Beyond mammoths: How gene editing can be used in other fields

While de-extinction projects capture headlines with dreams of resurrecting mammoths, the same technologies at play — especially CRISPR — are quietly transforming something even more profound: human health.
The tools that might one day bring back the dodo are already being used to fight diseases, correct genetic disorders, and even rethink how we treat infection.
At the core of this revolution is precision. CRISPR does not just snip DNA randomly — it can target exact locations in the genome, making it possible to fix mutations that cause inherited diseases.
Take sickle cell anemia, for instance. It is caused by a single glitch in the DNA that affects the shape of red blood cells. Scientists are now using CRISPR to go straight to that faulty code and rewrite it. In early clinical trials, some patients showed dramatic improvement — without traditional drugs or transplants.

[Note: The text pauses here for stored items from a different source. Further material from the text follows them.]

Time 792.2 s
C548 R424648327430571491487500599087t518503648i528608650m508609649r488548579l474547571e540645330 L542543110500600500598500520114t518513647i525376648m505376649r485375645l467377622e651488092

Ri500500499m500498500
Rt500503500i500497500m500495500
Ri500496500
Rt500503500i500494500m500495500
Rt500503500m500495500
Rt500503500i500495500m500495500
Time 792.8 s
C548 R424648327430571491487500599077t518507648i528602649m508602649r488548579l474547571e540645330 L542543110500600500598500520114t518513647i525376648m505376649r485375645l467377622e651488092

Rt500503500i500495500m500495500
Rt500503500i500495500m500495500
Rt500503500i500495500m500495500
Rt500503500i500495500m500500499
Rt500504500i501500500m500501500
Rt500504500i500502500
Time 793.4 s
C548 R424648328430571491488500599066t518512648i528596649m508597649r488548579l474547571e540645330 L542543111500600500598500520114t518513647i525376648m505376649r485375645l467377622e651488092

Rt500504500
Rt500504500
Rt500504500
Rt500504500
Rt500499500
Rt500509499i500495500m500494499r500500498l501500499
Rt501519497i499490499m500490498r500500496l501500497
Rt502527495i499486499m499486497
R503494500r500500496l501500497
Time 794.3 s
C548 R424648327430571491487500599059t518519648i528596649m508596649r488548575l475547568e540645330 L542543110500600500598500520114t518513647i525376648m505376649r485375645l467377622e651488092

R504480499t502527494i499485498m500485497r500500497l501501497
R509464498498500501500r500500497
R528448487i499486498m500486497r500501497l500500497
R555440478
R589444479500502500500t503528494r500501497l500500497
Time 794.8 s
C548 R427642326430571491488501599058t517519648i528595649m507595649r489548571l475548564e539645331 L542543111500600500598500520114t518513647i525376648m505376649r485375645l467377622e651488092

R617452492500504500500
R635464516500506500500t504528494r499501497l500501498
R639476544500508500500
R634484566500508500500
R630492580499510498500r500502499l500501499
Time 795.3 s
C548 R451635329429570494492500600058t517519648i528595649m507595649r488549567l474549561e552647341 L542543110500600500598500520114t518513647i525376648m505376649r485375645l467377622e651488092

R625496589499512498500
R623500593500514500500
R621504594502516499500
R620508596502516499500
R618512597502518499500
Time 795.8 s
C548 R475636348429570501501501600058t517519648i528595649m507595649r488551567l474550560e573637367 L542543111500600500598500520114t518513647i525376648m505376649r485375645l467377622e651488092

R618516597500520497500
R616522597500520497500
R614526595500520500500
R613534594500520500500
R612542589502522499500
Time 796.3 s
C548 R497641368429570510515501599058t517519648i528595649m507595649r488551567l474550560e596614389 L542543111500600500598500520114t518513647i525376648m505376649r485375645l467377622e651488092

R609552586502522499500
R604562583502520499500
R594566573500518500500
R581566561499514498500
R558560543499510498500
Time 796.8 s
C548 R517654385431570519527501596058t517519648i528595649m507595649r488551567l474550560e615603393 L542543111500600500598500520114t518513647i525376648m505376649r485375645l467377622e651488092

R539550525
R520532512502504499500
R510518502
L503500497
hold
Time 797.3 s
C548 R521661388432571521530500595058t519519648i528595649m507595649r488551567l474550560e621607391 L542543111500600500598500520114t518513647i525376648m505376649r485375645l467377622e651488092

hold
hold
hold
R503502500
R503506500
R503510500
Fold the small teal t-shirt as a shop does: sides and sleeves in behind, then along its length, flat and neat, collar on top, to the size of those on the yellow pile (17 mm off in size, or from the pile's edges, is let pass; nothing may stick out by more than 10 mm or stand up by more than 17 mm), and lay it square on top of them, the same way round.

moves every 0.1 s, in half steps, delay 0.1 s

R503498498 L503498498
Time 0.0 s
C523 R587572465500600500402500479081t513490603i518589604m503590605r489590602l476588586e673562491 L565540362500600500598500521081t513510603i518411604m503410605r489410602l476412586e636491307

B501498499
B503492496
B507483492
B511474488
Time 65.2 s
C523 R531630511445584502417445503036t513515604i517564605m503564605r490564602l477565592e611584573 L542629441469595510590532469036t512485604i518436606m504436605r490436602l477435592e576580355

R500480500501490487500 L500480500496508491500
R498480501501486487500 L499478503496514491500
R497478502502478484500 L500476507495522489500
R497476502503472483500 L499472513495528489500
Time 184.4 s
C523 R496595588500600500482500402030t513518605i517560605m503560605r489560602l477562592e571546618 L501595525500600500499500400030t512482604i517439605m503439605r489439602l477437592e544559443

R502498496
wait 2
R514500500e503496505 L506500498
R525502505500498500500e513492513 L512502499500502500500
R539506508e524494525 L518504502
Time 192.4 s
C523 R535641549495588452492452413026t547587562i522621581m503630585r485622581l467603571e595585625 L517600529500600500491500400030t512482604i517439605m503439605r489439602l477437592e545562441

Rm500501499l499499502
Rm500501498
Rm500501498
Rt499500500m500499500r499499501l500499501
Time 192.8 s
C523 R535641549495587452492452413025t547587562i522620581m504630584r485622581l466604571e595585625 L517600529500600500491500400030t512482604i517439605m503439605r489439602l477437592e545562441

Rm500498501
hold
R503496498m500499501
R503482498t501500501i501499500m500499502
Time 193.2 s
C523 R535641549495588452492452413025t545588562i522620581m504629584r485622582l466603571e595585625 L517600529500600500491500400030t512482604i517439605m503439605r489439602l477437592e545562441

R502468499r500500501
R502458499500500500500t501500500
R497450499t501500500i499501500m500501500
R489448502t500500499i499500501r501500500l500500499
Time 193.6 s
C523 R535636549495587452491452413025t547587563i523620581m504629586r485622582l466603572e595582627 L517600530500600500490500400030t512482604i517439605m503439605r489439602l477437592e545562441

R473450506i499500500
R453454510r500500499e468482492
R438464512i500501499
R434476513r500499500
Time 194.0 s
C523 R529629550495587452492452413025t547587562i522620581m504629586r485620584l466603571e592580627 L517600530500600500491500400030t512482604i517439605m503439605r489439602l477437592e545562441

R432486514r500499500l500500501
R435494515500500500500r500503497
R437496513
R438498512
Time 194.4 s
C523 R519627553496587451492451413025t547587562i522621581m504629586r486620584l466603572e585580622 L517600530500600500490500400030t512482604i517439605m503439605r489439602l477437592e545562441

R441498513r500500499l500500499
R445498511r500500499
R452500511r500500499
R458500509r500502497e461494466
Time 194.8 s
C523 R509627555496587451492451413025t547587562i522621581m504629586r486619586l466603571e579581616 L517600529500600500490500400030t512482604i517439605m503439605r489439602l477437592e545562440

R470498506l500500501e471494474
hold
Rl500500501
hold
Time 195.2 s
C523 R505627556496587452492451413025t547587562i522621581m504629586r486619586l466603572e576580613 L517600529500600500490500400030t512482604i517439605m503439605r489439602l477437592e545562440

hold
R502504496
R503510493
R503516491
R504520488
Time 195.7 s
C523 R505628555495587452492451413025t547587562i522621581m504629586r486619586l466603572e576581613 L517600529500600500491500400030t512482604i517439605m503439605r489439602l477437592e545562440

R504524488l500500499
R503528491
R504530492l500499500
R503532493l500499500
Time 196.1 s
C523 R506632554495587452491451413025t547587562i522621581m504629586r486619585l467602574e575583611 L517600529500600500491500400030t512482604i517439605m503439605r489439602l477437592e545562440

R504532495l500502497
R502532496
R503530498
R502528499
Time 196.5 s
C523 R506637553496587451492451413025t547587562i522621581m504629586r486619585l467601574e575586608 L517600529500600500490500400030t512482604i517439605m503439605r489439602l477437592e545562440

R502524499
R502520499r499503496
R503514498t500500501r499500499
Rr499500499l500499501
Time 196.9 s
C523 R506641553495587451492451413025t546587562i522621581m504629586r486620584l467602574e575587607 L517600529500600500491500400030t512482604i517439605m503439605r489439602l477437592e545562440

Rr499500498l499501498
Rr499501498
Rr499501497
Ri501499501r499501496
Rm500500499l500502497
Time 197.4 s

But it is not just rare genetic diseases that stand to benefit. Gene editing is also being explored as a weapon against viruses like HIV. By removing or disabling the virus's genetic material hidden within a patient's DNA, researchers hope to achieve what once seemed impossible: a real, lasting cure.
Cancer treatment is another frontier. Scientists are using CRISPR to reprogram a patient's immune cells so they can better recognize and destroy tumors. It is like upgrading the body's own defenses to fight smarter and harder.
And then there is the potential to prevent disease before it even starts. In the future, gene editing might allow doctors to correct harmful mutations in embryos.